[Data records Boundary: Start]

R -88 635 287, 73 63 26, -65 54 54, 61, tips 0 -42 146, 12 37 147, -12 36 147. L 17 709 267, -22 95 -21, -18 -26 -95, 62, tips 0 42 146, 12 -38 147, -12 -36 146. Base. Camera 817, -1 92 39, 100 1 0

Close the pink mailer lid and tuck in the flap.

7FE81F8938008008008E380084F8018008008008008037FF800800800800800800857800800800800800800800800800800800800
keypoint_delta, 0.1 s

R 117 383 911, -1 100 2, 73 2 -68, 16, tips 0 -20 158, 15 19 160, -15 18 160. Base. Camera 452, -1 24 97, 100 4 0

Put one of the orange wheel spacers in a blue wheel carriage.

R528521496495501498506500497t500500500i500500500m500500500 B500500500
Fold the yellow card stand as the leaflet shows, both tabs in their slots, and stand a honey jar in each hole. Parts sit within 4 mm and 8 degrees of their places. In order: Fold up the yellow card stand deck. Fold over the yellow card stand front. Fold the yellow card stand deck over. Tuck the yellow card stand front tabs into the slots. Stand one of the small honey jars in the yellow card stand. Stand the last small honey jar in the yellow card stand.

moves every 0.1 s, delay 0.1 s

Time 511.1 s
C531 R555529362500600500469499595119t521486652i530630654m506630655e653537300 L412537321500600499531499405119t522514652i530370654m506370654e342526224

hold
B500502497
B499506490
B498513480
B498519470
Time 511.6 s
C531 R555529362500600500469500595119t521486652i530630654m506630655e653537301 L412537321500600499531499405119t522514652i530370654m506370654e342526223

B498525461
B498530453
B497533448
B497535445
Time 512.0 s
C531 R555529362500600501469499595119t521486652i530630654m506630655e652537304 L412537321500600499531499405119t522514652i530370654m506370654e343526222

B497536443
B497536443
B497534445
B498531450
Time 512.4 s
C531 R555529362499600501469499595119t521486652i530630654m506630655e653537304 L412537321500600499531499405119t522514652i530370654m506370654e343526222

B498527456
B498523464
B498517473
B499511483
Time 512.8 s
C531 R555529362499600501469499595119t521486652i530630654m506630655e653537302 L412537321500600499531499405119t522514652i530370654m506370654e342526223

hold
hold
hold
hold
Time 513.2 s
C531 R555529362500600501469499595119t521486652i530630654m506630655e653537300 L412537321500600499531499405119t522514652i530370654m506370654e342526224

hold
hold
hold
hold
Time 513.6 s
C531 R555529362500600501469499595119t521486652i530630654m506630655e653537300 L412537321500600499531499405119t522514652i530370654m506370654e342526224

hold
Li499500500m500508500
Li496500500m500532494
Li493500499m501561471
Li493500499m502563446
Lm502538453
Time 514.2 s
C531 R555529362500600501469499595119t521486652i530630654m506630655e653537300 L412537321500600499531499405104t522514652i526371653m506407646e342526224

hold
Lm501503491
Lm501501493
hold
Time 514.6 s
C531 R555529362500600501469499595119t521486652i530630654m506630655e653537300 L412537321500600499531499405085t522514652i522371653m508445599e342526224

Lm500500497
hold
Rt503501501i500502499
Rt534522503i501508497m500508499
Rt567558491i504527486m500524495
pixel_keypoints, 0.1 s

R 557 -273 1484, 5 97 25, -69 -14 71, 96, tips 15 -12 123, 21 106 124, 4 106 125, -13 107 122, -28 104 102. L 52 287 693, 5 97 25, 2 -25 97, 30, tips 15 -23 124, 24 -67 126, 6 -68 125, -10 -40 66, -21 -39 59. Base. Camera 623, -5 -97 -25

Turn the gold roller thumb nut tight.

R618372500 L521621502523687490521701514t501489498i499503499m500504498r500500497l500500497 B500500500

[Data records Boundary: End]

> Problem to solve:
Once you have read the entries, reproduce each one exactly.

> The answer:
R -88 635 287, 73 63 26, -65 54 54, 61, tips 0 -42 146, 12 37 147, -12 36 147. L 17 709 267, -22 95 -21, -18 -26 -95, 62, tips 0 42 146, 12 -38 147, -12 -36 146. Base. Camera 817, -1 92 39, 100 1 0

Close the pink mailer lid and tuck in the flap.

7FE81F8938008008008E380084F8018008008008008037FF800800800800800800857800800800800800800800800800800800800
keypoint_delta, 0.1 s

R 117 383 911, -1 100 2, 73 2 -68, 16, tips 0 -20 158, 15 19 160, -15 18 160. Base. Camera 452, -1 24 97, 100 4 0

Put one of the orange wheel spacers in a blue wheel carriage.

R528521496495501498506500497t500500500i500500500m500500500 B500500500
Fold the yellow card stand as the leaflet shows, both tabs in their slots, and stand a honey jar in each hole. Parts sit within 4 mm and 8 degrees of their places. In order: Fold up the yellow card stand deck. Fold over the yellow card stand front. Fold the yellow card stand deck over. Tuck the yellow card stand front tabs into the slots. Stand one of the small honey jars in the yellow card stand. Stand the last small honey jar in the yellow card stand.

moves every 0.1 s, delay 0.1 s

Time 511.1 s
C531 R555529362500600500469499595119t521486652i530630654m506630655e653537300 L412537321500600499531499405119t522514652i530370654m506370654e342526224

hold
B500502497
B499506490
B498513480
B498519470
Time 511.6 s
C531 R555529362500600500469500595119t521486652i530630654m506630655e653537301 L412537321500600499531499405119t522514652i530370654m506370654e342526223

B498525461
B498530453
B497533448
B497535445
Time 512.0 s
C531 R555529362500600501469499595119t521486652i530630654m506630655e652537304 L412537321500600499531499405119t522514652i530370654m506370654e343526222

B497536443
B497536443
B497534445
B498531450
Time 512.4 s
C531 R555529362499600501469499595119t521486652i530630654m506630655e653537304 L412537321500600499531499405119t522514652i530370654m506370654e343526222

B498527456
B498523464
B498517473
B499511483
Time 512.8 s
C531 R555529362499600501469499595119t521486652i530630654m506630655e653537302 L412537321500600499531499405119t522514652i530370654m506370654e342526223

hold
hold
hold
hold
Time 513.2 s
C531 R555529362500600501469499595119t521486652i530630654m506630655e653537300 L412537321500600499531499405119t522514652i530370654m506370654e342526224

hold
hold
hold
hold
Time 513.6 s
C531 R555529362500600501469499595119t521486652i530630654m506630655e653537300 L412537321500600499531499405119t522514652i530370654m506370654e342526224

hold
Li499500500m500508500
Li496500500m500532494
Li493500499m501561471
Li493500499m502563446
Lm502538453
Time 514.2 s
C531 R555529362500600501469499595119t521486652i530630654m506630655e653537300 L412537321500600499531499405104t522514652i526371653m506407646e342526224

hold
Lm501503491
Lm501501493
hold
Time 514.6 s
C531 R555529362500600501469499595119t521486652i530630654m506630655e653537300 L412537321500600499531499405085t522514652i522371653m508445599e342526224

Lm500500497
hold
Rt503501501i500502499
Rt534522503i501508497m500508499
Rt567558491i504527486m500524495
pixel_keypoints, 0.1 s

R 557 -273 1484, 5 97 25, -69 -14 71, 96, tips 15 -12 123, 21 106 124, 4 106 125, -13 107 122, -28 104 102. L 52 287 693, 5 97 25, 2 -25 97, 30, tips 15 -23 124, 24 -67 126, 6 -68 125, -10 -40 66, -21 -39 59. Base. Camera 623, -5 -97 -25

Turn the gold roller thumb nut tight.

R618372500 L521621502523687490521701514t501489498i499503499m500504498r500500497l500500497 B500500500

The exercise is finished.